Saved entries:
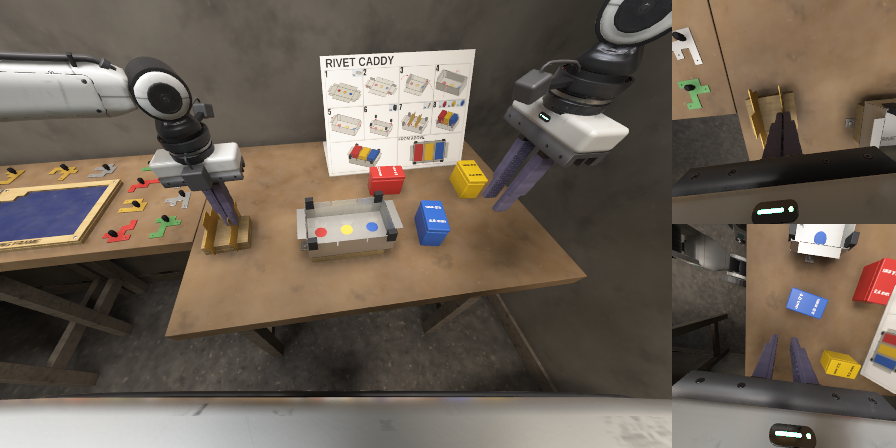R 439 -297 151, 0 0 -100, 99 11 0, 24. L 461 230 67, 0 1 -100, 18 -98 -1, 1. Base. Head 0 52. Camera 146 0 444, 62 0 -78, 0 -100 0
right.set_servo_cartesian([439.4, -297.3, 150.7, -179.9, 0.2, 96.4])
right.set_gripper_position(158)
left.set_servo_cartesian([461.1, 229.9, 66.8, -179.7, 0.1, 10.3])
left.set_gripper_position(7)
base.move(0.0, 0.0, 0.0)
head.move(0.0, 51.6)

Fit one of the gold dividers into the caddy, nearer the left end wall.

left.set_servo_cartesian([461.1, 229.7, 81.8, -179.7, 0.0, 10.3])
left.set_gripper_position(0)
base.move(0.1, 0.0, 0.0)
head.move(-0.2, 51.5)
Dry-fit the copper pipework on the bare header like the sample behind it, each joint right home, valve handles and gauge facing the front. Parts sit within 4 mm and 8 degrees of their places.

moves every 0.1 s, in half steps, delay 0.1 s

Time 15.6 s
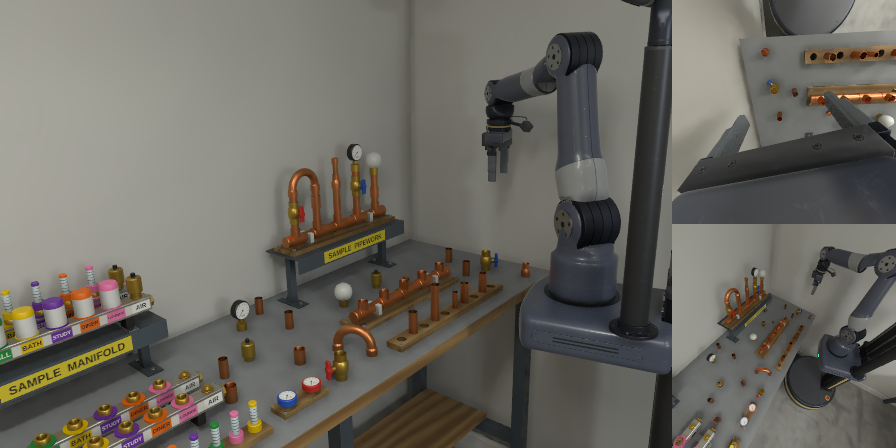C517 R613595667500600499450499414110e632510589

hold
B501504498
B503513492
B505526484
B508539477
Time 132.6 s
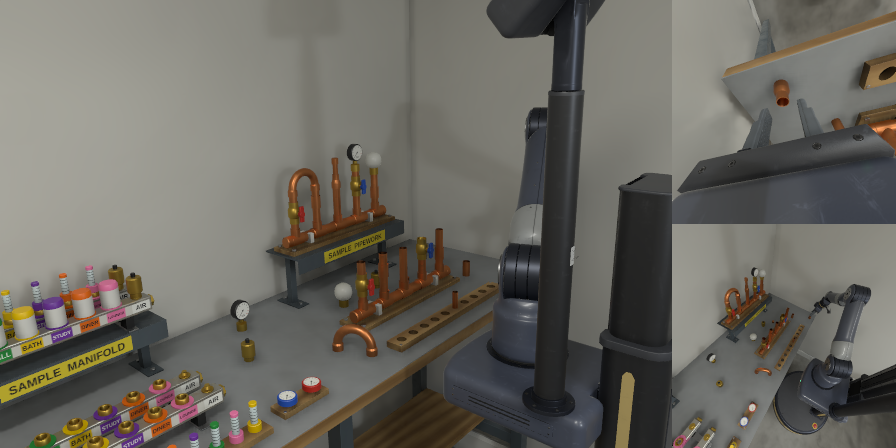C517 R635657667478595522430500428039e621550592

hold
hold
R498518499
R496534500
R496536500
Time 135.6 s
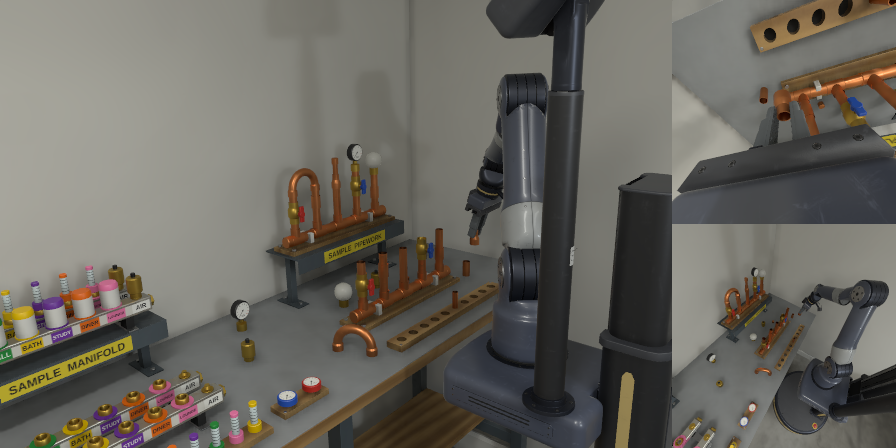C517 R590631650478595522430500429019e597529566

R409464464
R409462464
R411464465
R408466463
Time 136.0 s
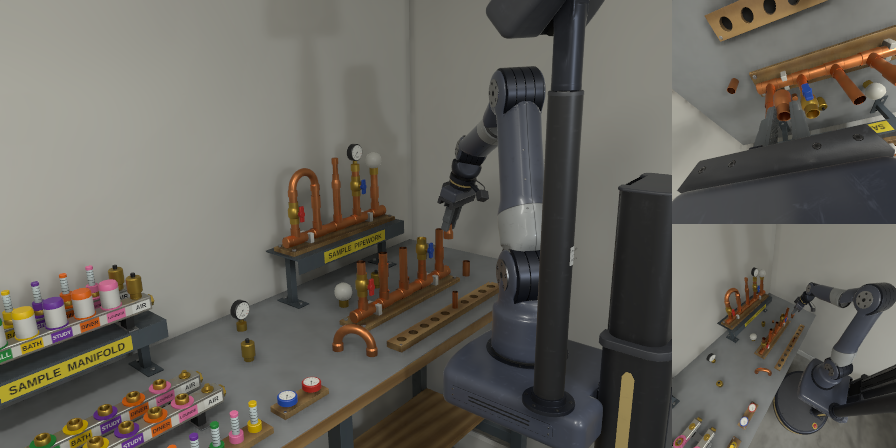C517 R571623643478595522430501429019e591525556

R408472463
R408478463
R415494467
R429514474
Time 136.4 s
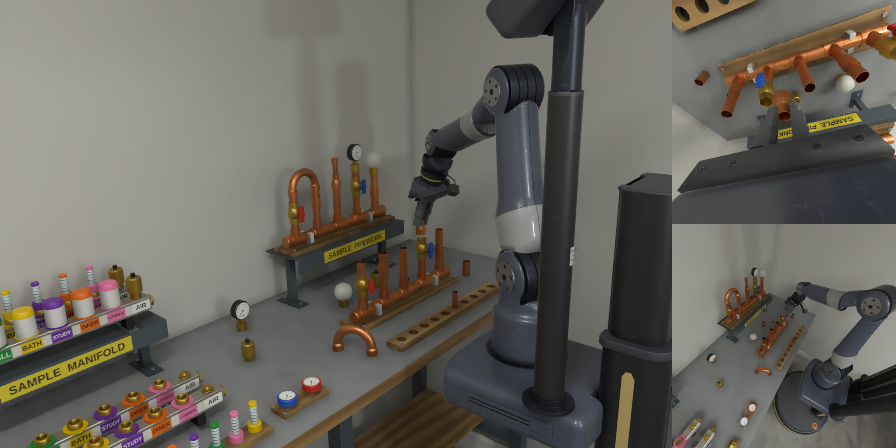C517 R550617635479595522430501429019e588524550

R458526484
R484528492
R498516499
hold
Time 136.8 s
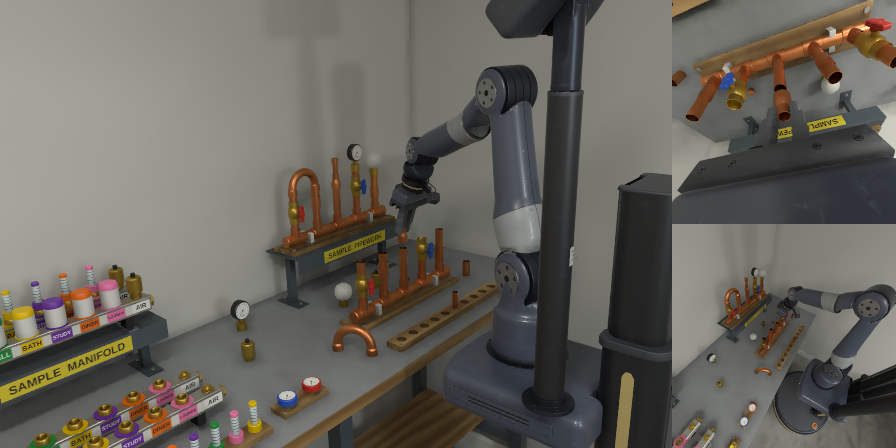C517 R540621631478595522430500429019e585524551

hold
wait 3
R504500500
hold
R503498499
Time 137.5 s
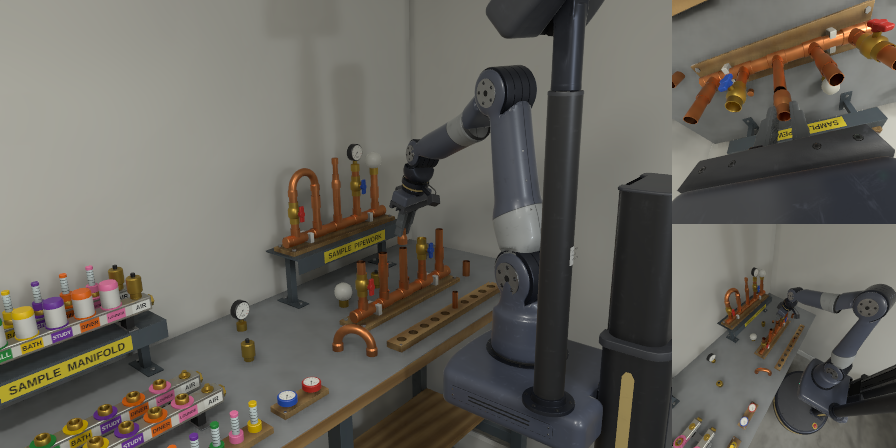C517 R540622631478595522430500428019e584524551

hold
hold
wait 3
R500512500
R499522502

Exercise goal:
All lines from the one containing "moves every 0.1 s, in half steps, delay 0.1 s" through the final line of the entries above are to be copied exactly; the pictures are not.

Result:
moves every 0.1 s, in half steps, delay 0.1 s

Time 15.6 s
C517 R613595667500600499450499414110e632510589

hold
B501504498
B503513492
B505526484
B508539477
Time 132.6 s
C517 R635657667478595522430500428039e621550592

hold
hold
R498518499
R496534500
R496536500
Time 135.6 s
C517 R590631650478595522430500429019e597529566

R409464464
R409462464
R411464465
R408466463
Time 136.0 s
C517 R571623643478595522430501429019e591525556

R408472463
R408478463
R415494467
R429514474
Time 136.4 s
C517 R550617635479595522430501429019e588524550

R458526484
R484528492
R498516499
hold
Time 136.8 s
C517 R540621631478595522430500429019e585524551

hold
wait 3
R504500500
hold
R503498499
Time 137.5 s
C517 R540622631478595522430500428019e584524551

hold
hold
wait 3
R500512500
R499522502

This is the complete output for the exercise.